Competitive charge- and energy-transfer processes following core ionization in the Na−CO cluster

Abstract

Anion-molecule clusters constitute a very suitable class of systems for studying intermolecular (interatomic) charge-transfer (CT) processes following core ionization. A weakly bound electron of the anion in these clusters can be easily transferred to the core-ionized molecule. The screening effect of this electron may have a dramatic impact on core-level spectra and even account for a breakdown of the quasiparticle picture of core ionization. This is demonstrated here by calculating the O1s(-1) and C1s(-1) core ionization spectra of the Na- CO cluster using an ab initio fourth-order Green's-function method. Interestingly, along with the CT processes in this cluster there exist also very efficient energy-transfer (ET) processes favored by the low excitation energies of Na-. These ET processes constitute an appreciable part of the electronic excitations following core ionization of Na- CO and exert thereby a strong influence on the spectra studied.
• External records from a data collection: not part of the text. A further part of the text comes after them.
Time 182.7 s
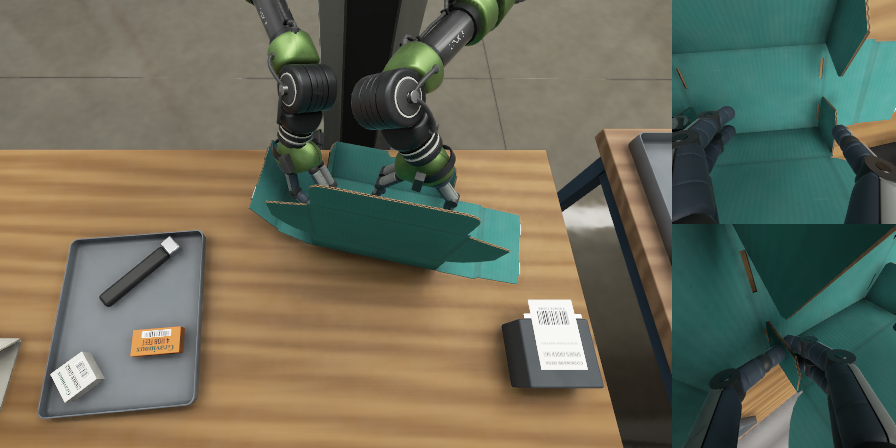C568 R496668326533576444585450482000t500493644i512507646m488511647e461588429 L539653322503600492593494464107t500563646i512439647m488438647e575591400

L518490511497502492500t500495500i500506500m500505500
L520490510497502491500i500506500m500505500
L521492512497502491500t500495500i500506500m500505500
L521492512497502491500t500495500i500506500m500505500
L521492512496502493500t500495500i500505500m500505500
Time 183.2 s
The spectral features attributed to the ET processes are as pronounced as those attributed to the CT processes. Major differences in the behavior of CT and ET satellites as a function of the anion-molecule separation are found and explained. We compare also the O1s(-1) core ionization spectra of the Na- CO and Na- H2O clusters. Along with a certain similarity, these spectra exhibit substantial differences which are essentially attributed to the distinct cluster geometries.